Reviews and notes
2010 Venice, Telluride, Toronto, Warsaw, Vancouver, Thessaloniki
2011 Sundance, Rotterdam, Glasgow, Adelaide, Belgrade, Hong Kong, San Francisco, Karlovy Vary, Wellington, Helsinki
A staggering political drama that could put you in mind of the intimate sweep of Bernardo Bertolucci, Incendies
feels like a mighty movie in our midst. The film seems sprung from a different era - the gloriously bold early '70s - or perhaps an alien studio system. The dislocation fits the material perfectly: Denis Villeneuve's family drama, based on a much chattier play by Wajdi Mouawad, takes place in a fictional Middle East country a lot like Lebanon... In Villeneuve's hands, we're delivered to revelatory terror: A fierce honor killing is eclipsed by a masterfully mounted siege on a Muslim bus by Christian soldiers. Quieter moments of personal reckoning carry explosive weight - to reveal more is to strip the film of its sad wisdom. The country may not exist, but the tale's truth is everywhere.
- Joshua Rothkopf, Time Out New York, 19 April 2011.
Now this is how you adapt a play for the screen. Not by opening up the action in extraneous, travelogue-minded ways. But by burrowing so deeply into the characters' psyches, their discoveries become your own and at some point you realize you're watching a better film than any you've seen since 2010.
The source material is the play Scorched
(2003) by Wajdi Mouawad, a Lebanese-born theater artist who emigrated to Quebec and then Montreal. Brilliantly adapted, his play has become the Oscar-nominated drama Incendies
by writer-director Denis Villeneuve. Both play and movie owe a debt to the Sophoclean tragedy Oedipus Rex
. It's a testament to the effectiveness of Mouawad's story, taking place in a Montreal-like city as well as an unnamed Middle Eastern country resembling Lebanon, that once you're hit with its enormous, logic-stretching revelation you're emotionally prepared to follow these people anywhere.
is no mere riff on a Greek mainstay. It is its own entity, delicate and fierce. Already I've risked making it sound like homework. It's not; it's an enthralling drama of survival. It begins simply, with a meeting of siblings. Grown twins Jeanne and Simon are told by a notary that their late mother's will requires them to deliver two sealed and utterly mysterious envelopes, one to their father (presumed dead but very much alive), the other to a brother they didn't realize existed.

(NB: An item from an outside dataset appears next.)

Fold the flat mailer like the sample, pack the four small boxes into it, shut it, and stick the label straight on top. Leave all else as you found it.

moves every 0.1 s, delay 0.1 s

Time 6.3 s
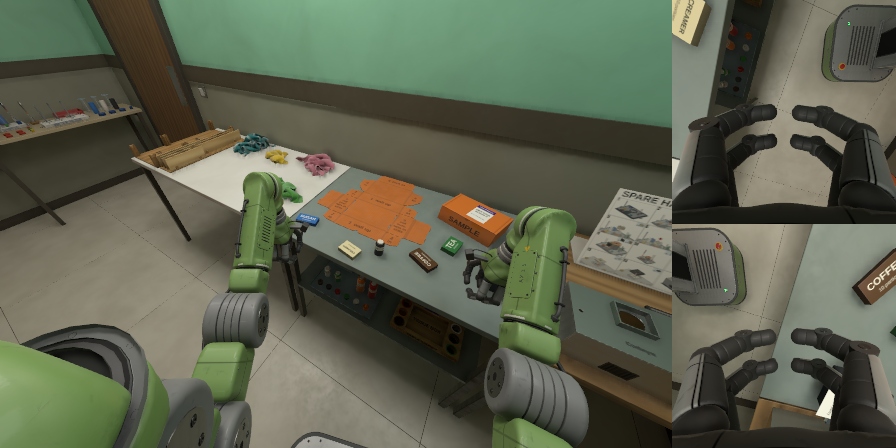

This requires a trip to the homeland of their mother, Nawal. Her early life was never much discussed. Incendies
gradually illustrates the reasons, weaving an intricate web of flashbacks, revealing more and more about Nawal's early pregnancy, her promise to track down her lost son, her involvement in one corner of her country's latest civil war. There is only one way Nawal's children can learn enough to become whole beings: by digging further and further back into the past.
Guiding the performances with an unerring hand, director Villeneuve removes all traces of schematics from Incendies
. Two performances are key. As Jeanne, the haunting Melissa Desormeaux-Poulin is an ideal audience-identification figure; even when the narrative events practically goad the performers into overstatement, she's there, quietly, holding back enough to pull us forward into every scene to which her character pays witness. Nawal is portrayed by Lubna Azabal, who conceals so much behind war-ravaged eyes, she rivets the attention even without saying a word.
As a six-year-old boy, playwright Mouawad witnessed a brutal attack by Christian militiamen on a bus carrying unarmed Palestinians outside Beirut. This was in retaliation for the unprovoked killing of a Christian outside a church. The revenge slaughter ignited a full-scale war. In Incendies
, a variation on this horrific scene becomes a piece of Nawal's puzzle. Every detail in the scene, as arranged and framed by Villeneuve (note the selectively unrealistic use of sound), adds to the impact without cheapening the visceral effect. Human beings do things like this every day, somewhere. Not monsters. Men.
The original play runs three hours, and its English-language version often groans under the weight of its brand of poetic language. The movie, nearly an hour shorter, moves like water and uses only as many words as needed to keep us oriented (some of the past/present jumps risk confusion) and ever-more compelled by Nawal's destiny. The opening shot of Incendies
shows a group of boys getting their heads shaved, presumably by those training them for a life of terrorism. One boy's eyes, fixed on the camera, are not easy to forget. Nothing in this remarkable drama is.
- Michael Phillips, Chicago Tribune, 28 April 2011.